There are many reasons and circumstances that require a robot operator to see through the eyes of a robot from afar. This is obviously the case for robots that are remote controlled, but the need also arises with autonomous robots. Examples include incident resolution, where a robot calls for help because it is aware of a problem it cannot resolve on its own, or after a customer reports an issue with the robot. Other examples include routine fleet monitoring, applications where robots are used for remote inspection, and AI applications that process video data in the cloud. In fact sight is such a fundamental sense to humans that the ability to "see at a distance" feels so enabling to robotic customers that, whenever possible and appropriate, a robotics company is well advised to offer it to its users.

Requirements and Criteria

In practice, robotics companies have taken a number of different approaches to stream live video from their robots for these purposes, but before we discuss these approaches and their pros and cons let us first enumerate some of the requirements and criteria of a good video streaming solution.

Low latency

In our conversations with robotics companies as well as our own experience, having low latency is one of the most important requirements. Remotely tele-operating a robot when there is significant lag in the video stream is not only frustrating and exhausting to the operator who can then usually only proceed in small steps, it is also unsafe in most cases since the surroundings of the robot may change faster than the operator is able to react to. Similarly, other applications of video streaming become less valuable when the video is delayed. As a practical reference, latency should be less than 500ms.

Bandwidth efficient

No matter how your robots are connected to the Internet, your available bandwidth will almost certainly be limited. Of course, this is especially true when connected over a cellular connection in which case your data usage will also incur significant cost. A 5 GB/month data plan on a 5g network in the US costs anywhere from $30-$50 per robot and video data can get large.

Ability to operate on unreliable networks (robust)

Network connections of robots are typically unreliable, especially as they move around. Wifi connections tend to suffer from varying degrees of coverage, poor roaming support, but also simple configuration mistakes by a customer. This happens at customers small and large, which is why many robotics companies prefer to rely on a cellular connection even indoors. However cellular connections have their own problems. Both indoors and outdoors there can be gaps in coverage as well as significant fluctuations in available bandwidth. A reliable video streaming solution needs to be able to handle these situations and in particular gracefully handle packet loss, disconnect and reconnect events, as well as said fluctuations of available bandwidth.

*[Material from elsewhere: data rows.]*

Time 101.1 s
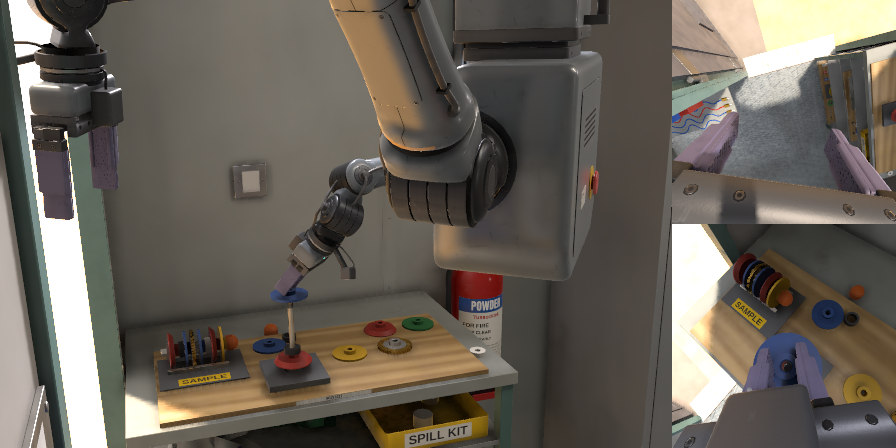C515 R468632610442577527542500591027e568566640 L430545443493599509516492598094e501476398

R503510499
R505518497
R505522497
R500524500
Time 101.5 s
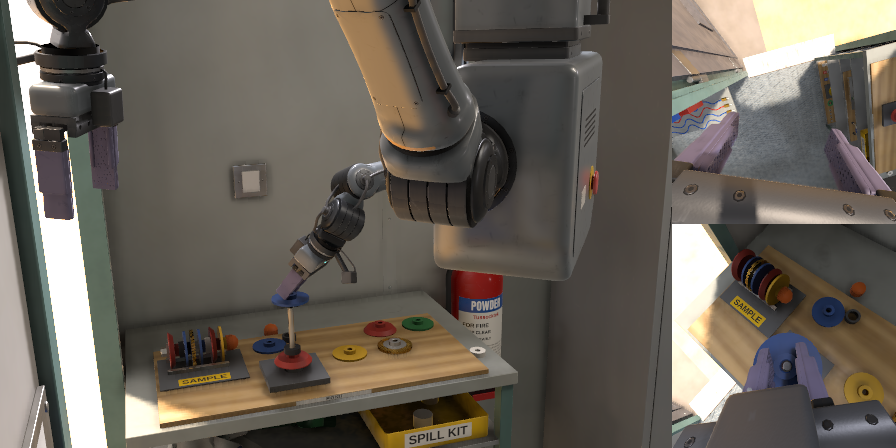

Reasonable frame-rate (fast)

Together with low latency, many applications of video streaming also benefit from a reasonable framerate -- at least 5 frames per second, better 15, sometimes 30 is required. Note also that at a frame rate of 10Hz, 100ms additional latency is introduced merely by the time between frame updates.


Access to the video stream is as important as the stream itself. To enable a large number of users of varying professional roles and backgrounds to watch the video, it is essential to remove hurdles. This means reducing the software needing to be installed and configured on a watchers device, but also simplifying authentication and authorization as much as possible. Ideally, a user would be able to start watching without having to set up any new software on their device or configuring a VPN to gain access.


Last but definitely no least, the stream needs to be secure. End-to-end encryption is ideal as it maximizes privacy for the robotics customer. For the very least, transport level encryption needs to be used to secure the video as it streams through the systems of network and cloud providers, and any required cloud proxies should be configured to relay the stream without decrypting and reencrypting. This means that a simple proxy that maintains two SSL connections, one with the robot and one with the watcher, is not sufficient in all cases.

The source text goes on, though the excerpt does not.